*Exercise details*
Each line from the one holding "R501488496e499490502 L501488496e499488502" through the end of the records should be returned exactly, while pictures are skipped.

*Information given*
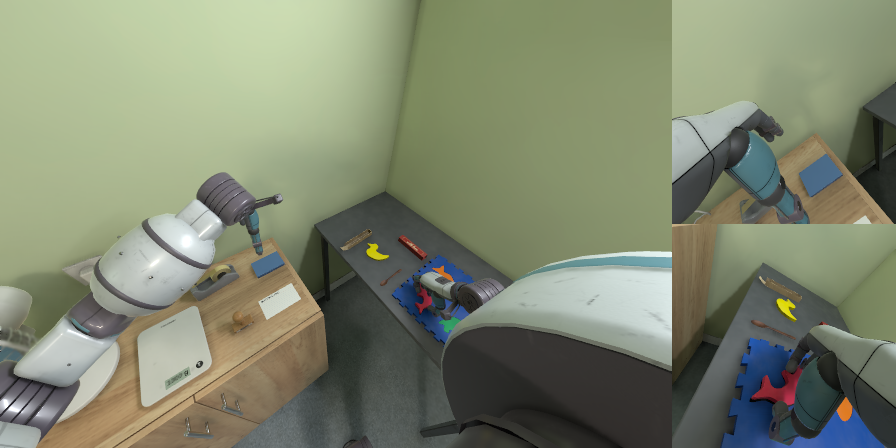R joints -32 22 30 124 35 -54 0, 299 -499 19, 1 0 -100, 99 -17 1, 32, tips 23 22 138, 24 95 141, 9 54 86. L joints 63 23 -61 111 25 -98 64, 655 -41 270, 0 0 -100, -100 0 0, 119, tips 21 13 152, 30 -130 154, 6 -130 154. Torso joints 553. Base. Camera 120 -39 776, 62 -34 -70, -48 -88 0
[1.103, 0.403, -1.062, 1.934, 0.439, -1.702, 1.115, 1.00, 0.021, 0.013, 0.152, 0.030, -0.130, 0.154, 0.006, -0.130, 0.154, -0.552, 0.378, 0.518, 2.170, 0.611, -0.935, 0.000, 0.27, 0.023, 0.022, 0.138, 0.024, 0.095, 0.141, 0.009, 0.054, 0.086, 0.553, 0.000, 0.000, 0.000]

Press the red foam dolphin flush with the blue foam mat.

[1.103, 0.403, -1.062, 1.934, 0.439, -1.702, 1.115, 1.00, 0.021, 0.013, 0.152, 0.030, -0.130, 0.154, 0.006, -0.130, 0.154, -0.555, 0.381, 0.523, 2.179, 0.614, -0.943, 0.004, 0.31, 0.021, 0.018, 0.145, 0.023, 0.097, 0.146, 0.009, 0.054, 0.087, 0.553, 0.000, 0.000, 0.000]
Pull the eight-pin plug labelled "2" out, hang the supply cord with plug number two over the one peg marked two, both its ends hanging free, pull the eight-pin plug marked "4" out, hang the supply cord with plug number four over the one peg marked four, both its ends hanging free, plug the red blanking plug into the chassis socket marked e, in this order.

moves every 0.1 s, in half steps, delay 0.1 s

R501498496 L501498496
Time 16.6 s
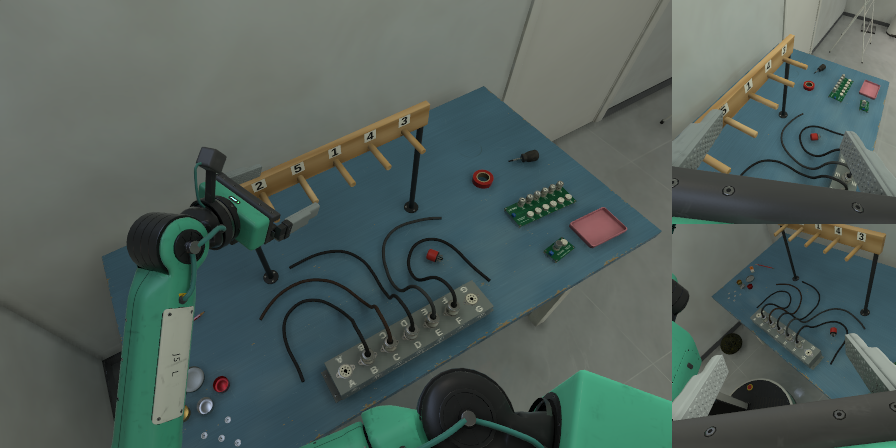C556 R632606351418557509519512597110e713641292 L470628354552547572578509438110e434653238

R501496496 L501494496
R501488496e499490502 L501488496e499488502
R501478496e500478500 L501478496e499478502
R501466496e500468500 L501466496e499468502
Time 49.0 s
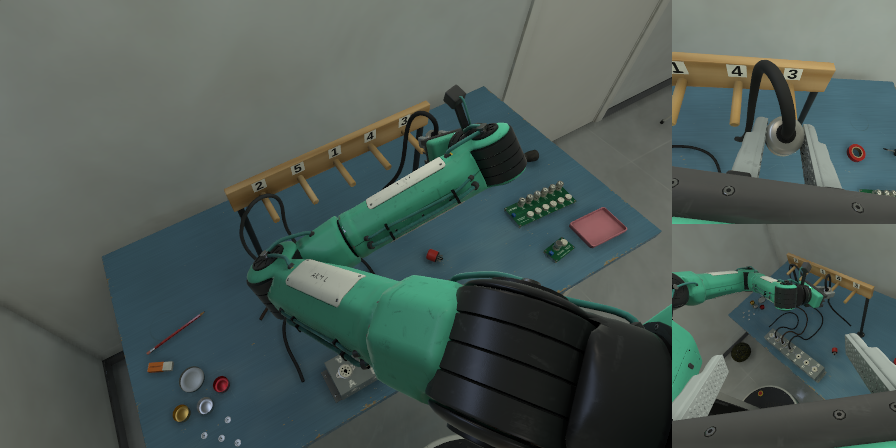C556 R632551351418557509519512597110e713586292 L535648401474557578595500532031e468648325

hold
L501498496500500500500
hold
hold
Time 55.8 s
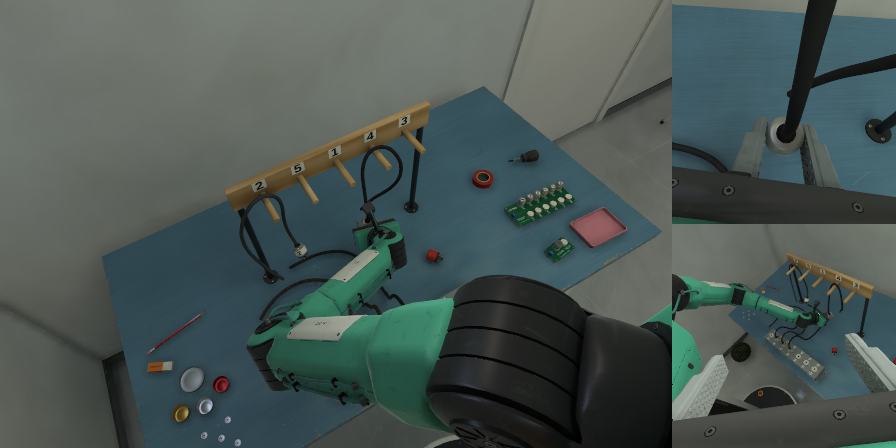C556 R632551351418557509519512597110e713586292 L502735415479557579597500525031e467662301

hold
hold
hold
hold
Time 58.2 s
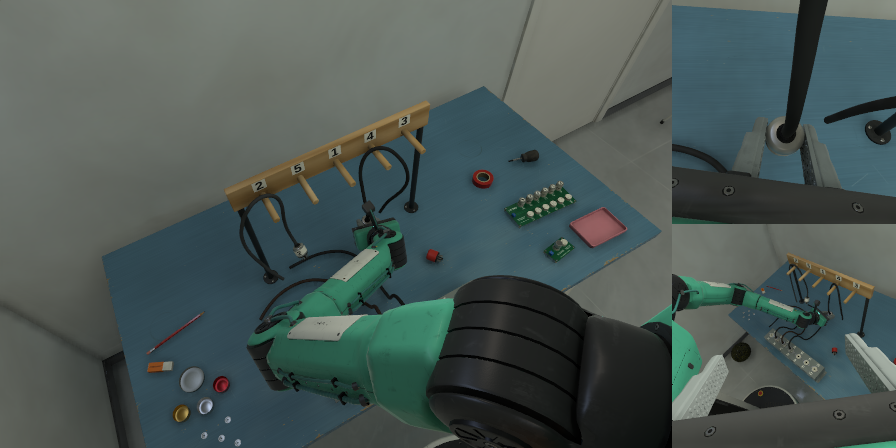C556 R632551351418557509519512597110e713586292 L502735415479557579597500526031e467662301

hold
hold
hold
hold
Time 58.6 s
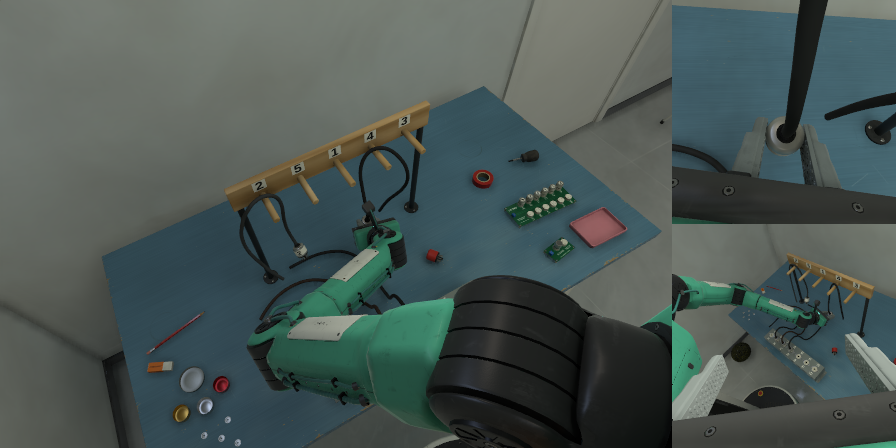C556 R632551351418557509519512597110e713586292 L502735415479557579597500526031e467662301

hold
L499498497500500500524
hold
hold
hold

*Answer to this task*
R501488496e499490502 L501488496e499488502
R501478496e500478500 L501478496e499478502
R501466496e500468500 L501466496e499468502
Time 49.0 s
C556 R632551351418557509519512597110e713586292 L535648401474557578595500532031e468648325

hold
L501498496500500500500
hold
hold
Time 55.8 s
C556 R632551351418557509519512597110e713586292 L502735415479557579597500525031e467662301

hold
hold
hold
hold
Time 58.2 s
C556 R632551351418557509519512597110e713586292 L502735415479557579597500526031e467662301

hold
hold
hold
hold
Time 58.6 s
C556 R632551351418557509519512597110e713586292 L502735415479557579597500526031e467662301

hold
L499498497500500500524
hold
hold
hold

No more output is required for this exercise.